Foul Shooting Sends Tide To Loss

Foul! That has been a problem for Alabama in a three-game Southeastern Conference basketball losing streak. Both Bama and Tennessee were victimized by foul calls in Coleman Coliseum Tuesday night. In the final analysis it was indeed foul shooting that sent the Crimson Tide to defeat. Not free throw shooting. Foul, as in putrid.

Alabama's starting backcourt was a combined 1-14 from the field. The Tide's leading scorer, JaMychal Green, hit only 6-15 shots, even though most of them are taken from within two feet from the rim.

Bama's defense did a good job on eighth-ranked Tennessee, but the overall result wasn't good enough. The visiting Volunteers handed Alabama its third straight defeat, 63-56.

Alabama has had the halftime lead in all four of its SEC games this year, but is now 1-3.

Fouls were a factor again. In the four SEC games Bama has played, the Crimson Tide has watched its opponents shoot exactly twice as many free throws, 92-46. From a statistical standpoint Tuesday night, Alabama out-scored Tennessee from the field, 48-47, but the Vols made 16-21 free throws, Bama 8-11. Three times Alabama fouled a three-point shooter for the Vols, one of them on a made trey. Tennessee scored on five of the seven foul shots from those situations.

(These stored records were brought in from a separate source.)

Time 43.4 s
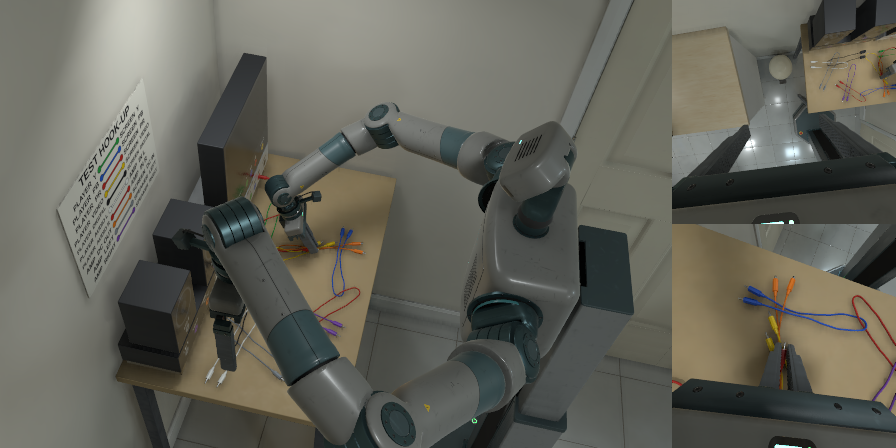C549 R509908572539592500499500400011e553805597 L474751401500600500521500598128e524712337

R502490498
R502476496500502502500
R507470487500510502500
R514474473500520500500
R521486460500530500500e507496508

Those fouls shots, however, were not as critical as when fouls were called. Tennessee was the first half victim. Senior star low post player Wayne Chism got two early fouls and spent 15 of the first 20 minutes on the bench. He didn't have a point as the Tide struggled to a 25-24 halftime advantage.

"We had a one-point lead at halftime with Chism out most of the first half," said Alabama Coach Anthony Grant. "I knew their productivity would increase in the second half." Chism scored 11 second half points.

Perhaps the worst foul on Alabama didn't result in shots. With 2:46 to play the Tide had fought back from an 11-point deficit to trail by only four points at 56-52 and Bama had the ball. Green and Chism had been jockeying one another throughout the game, and it was a surprise when Green was whistled for an offensive foul. The play seemed to kill Alabama momentum and the Vols pulled away down the stretch.

Alabama fell to 11-7 overall with its first three-game losing streak of the year. Prior to this stretch, the Tide had not suffered back-to-back losses. Tennessee, ranked eighth in the nation, improved to 15-2 overall and 3-0 in SEC play.

Alabama continues at home against a ranked opponent when the Tide hosts Mississippi State at 11 a.m. CST Saturday.

Grant said he thought holding Tennessee to 39.3 per cent shooting and 63 points showed good defensive effort by his team -- good enough to win most games.

Alabama, though, shot only 37.9 per cent from the field. The Tide was 4-15 (26.7 per cent) on three-point shots with the starting backcourt of Mikhail Torrance and Anthony Brock both going 0-4 from behind the arc. For the game, Torrance was 1-9 and Brock 0-5.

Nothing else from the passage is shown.